Like the best teachers, God leads his pupil to think things out for himself. He puts Job (quite astonishingly) in the place of creating a universe and asks him how he would command a living universe rather than a calm, but dead, one. The swirling waters and jagged lightning put me in mind of some of the science I do, where the most delicate structures of order (such as cell membranes) emerge in a self-assembled way from a completely chaotic seething jumble of molecules in motion.
A Lesson from Bede 

In a typical week I pass through Durham Cathedral on my way from one university department to another. I invariably think there of the Venerable Bede, whose tomb lies in the west-end chapel. Famous for writing the first post-Roman history of England, this extraordinary and devout Christian scholar of the seventh century also wrote a wonderful science book, On the Nature of Things. He explained why he wanted to give his students such an account of the heavens, the earth and its contents. Bede’s purpose was that they might not be frightened or ignorant of nature, or impute supernatural motivations to natural hazards, but instead that they understood that God had in wisdom created the world with its own internal operations. 

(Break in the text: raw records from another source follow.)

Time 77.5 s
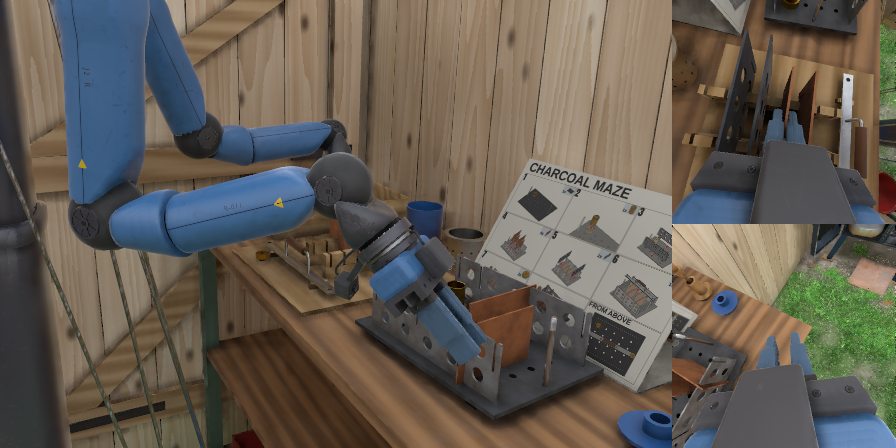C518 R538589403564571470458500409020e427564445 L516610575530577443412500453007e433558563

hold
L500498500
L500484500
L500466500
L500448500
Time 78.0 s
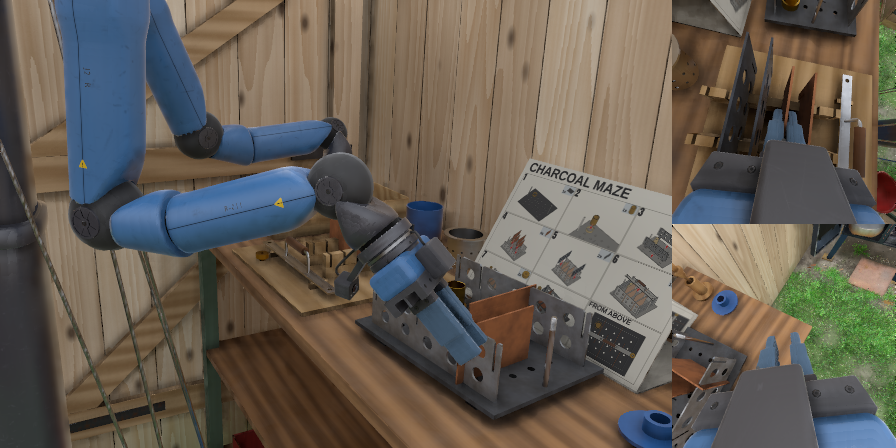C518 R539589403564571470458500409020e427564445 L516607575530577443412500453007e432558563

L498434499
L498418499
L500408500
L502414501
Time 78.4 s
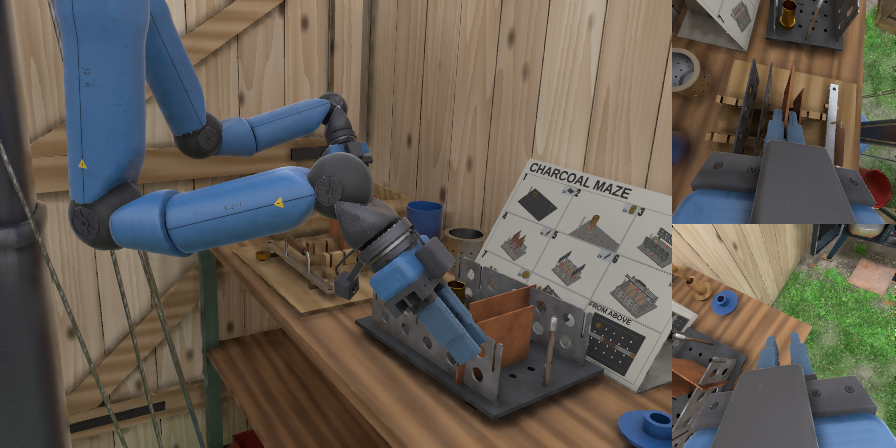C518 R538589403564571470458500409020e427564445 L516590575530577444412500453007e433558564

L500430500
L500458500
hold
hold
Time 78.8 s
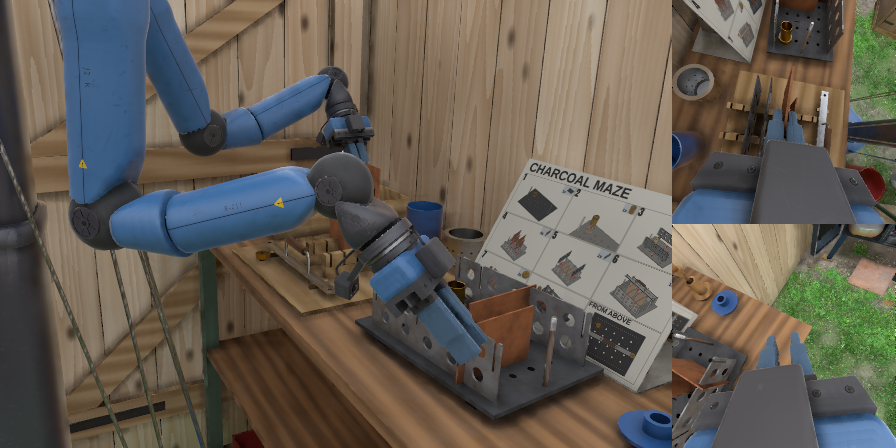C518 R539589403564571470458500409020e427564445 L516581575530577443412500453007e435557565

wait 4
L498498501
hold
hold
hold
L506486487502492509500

This little book, written so long ago, helps to interpret the even more ancient nature wisdom of Proverbs or Job, for it reminds us to see the biblical story of creation and salvation in terms of relationship. If Paul can summarise our calling as ‘the ministry of reconciliation’,
2 Cor 5:18 then perhaps our task when we do science is to contribute to the reconciliation of humankind and the natural world. Like all damaged relationships, it starts from a position of ignorance and fear – with a potential to harm and be harmed – but it should not stay that way, any more than relationships between nations should. Turning from the darkness of ignorance to the light of knowledge, from fear to understanding and from exploitation to fruitfulness sounds like the task of the kingdom to me.
It suggests how science can serve in our own ministry of reconciliation.